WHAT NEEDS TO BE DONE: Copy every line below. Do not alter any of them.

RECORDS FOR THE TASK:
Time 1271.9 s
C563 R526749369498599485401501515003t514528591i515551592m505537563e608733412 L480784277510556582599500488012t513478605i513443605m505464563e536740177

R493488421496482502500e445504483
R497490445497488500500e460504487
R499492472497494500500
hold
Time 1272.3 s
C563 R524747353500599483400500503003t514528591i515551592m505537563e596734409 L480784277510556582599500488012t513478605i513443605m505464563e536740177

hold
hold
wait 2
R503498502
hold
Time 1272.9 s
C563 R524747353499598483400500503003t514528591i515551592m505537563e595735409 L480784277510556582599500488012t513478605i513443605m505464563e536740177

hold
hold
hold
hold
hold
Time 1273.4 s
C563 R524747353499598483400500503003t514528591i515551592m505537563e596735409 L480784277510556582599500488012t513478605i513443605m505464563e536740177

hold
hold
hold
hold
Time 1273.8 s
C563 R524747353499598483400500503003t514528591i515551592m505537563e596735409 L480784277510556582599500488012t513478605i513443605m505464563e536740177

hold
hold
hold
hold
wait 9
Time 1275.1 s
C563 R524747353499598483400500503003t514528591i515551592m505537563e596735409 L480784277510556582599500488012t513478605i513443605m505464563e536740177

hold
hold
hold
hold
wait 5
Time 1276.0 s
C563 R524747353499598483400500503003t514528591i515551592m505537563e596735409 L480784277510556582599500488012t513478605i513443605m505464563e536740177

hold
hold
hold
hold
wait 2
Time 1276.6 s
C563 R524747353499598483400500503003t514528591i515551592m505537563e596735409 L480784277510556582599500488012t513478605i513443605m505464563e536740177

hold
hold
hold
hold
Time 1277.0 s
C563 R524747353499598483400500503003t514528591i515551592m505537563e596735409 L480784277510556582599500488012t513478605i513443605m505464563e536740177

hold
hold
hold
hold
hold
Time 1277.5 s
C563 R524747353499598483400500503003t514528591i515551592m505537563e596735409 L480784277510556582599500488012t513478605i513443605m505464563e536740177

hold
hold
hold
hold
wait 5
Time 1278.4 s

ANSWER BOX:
Time 1271.9 s
C563 R526749369498599485401501515003t514528591i515551592m505537563e608733412 L480784277510556582599500488012t513478605i513443605m505464563e536740177

R493488421496482502500e445504483
R497490445497488500500e460504487
R499492472497494500500
hold
Time 1272.3 s
C563 R524747353500599483400500503003t514528591i515551592m505537563e596734409 L480784277510556582599500488012t513478605i513443605m505464563e536740177

hold
hold
wait 2
R503498502
hold
Time 1272.9 s
C563 R524747353499598483400500503003t514528591i515551592m505537563e595735409 L480784277510556582599500488012t513478605i513443605m505464563e536740177

hold
hold
hold
hold
hold
Time 1273.4 s
C563 R524747353499598483400500503003t514528591i515551592m505537563e596735409 L480784277510556582599500488012t513478605i513443605m505464563e536740177

hold
hold
hold
hold
Time 1273.8 s
C563 R524747353499598483400500503003t514528591i515551592m505537563e596735409 L480784277510556582599500488012t513478605i513443605m505464563e536740177

hold
hold
hold
hold
wait 9
Time 1275.1 s
C563 R524747353499598483400500503003t514528591i515551592m505537563e596735409 L480784277510556582599500488012t513478605i513443605m505464563e536740177

hold
hold
hold
hold
wait 5
Time 1276.0 s
C563 R524747353499598483400500503003t514528591i515551592m505537563e596735409 L480784277510556582599500488012t513478605i513443605m505464563e536740177

hold
hold
hold
hold
wait 2
Time 1276.6 s
C563 R524747353499598483400500503003t514528591i515551592m505537563e596735409 L480784277510556582599500488012t513478605i513443605m505464563e536740177

hold
hold
hold
hold
Time 1277.0 s
C563 R524747353499598483400500503003t514528591i515551592m505537563e596735409 L480784277510556582599500488012t513478605i513443605m505464563e536740177

hold
hold
hold
hold
hold
Time 1277.5 s
C563 R524747353499598483400500503003t514528591i515551592m505537563e596735409 L480784277510556582599500488012t513478605i513443605m505464563e536740177

hold
hold
hold
hold
wait 5
Time 1278.4 s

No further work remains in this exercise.